Integrated and holistic approach of water resources management is important for sustainability. Since the optimum use of water resources needs taking into account different environmental issues. Accordingly, the use of supportive models in decision making as an effective tool is significantly important. To addressing uncertainty in crop water allocation, several methodologies have been proposed. The most of these models consider rainfall as a stochastic variable affecting soil moisture. Applying a new methodology/model while considering the stochastic variable in nonnormal state and uncertainties for both irrigation depth and soil moisture looks more realistic. In this research, a mathematical model was developed based on Constraint-State equation optimization model and Beta function. The first and the second moments of soil moisture are used as constraints in optimization process. This model uses the soil moisture budget equation for a specific plant (winter wheat) on a weekly basis, considering the root depth, soil moisture, irrigation depth, rainfalls, evapotranspiration, leaching depth, soil physical properties and a stochastic variable. The model was written in MATLAB and was run for winter wheat in Badjgah, south of Iran. The results were compared with the results obtained from a simulation model. Based on the results, the optimum net irrigation depth of winter wheat including the rainfall was 306.2mm. The insignificant difference of simulation and optimization results showed that, the optimization model works properly and is acceptable for optimization of irrigation depth, as its reliability index is 96.86%.

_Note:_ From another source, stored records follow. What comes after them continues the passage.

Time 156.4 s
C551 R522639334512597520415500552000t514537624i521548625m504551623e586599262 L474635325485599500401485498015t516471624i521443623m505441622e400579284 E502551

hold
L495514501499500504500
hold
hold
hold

机译:水资源综合管理的整体方法对于可持续性很重要。由于水资源的最佳利用需要考虑到不同的环境问题。因此,在决策过程中使用支持模型作为有效工具非常重要。为了解决作物水分配中的不确定性,已经提出了几种方法。这些模型中的大多数将降雨视为影响土壤湿度的随机变量。在考虑非正常状态下的随机变量以及灌溉深度和土壤湿度的不确定性的同时,应用一种新的方法/模型看起来更为现实。在这项研究中,建立了基于约束状态方程优化模型和Beta函数的数学模型。在优化过程中,土壤水分的第一和第二时刻被用作约束。该模型每周使用特定植物(冬小麦)的土壤水分收支方程,其中考虑了根深,土壤水分,灌溉深度,降雨量,蒸散量,淋滤深度,土壤物理性质和随机变量。该模型是用MATLAB编写的,并在伊朗南部的Badjgah用于冬小麦。将结果与从仿真模型获得的结果进行比较。根据结果​​,包括降雨在内的冬小麦的最佳净灌溉深度为306.2mm。模拟和优化结果的不显着差异表明,该优化模型工作可靠,其可靠性指标为96.86%,对于灌溉深度的优化是可以接受的。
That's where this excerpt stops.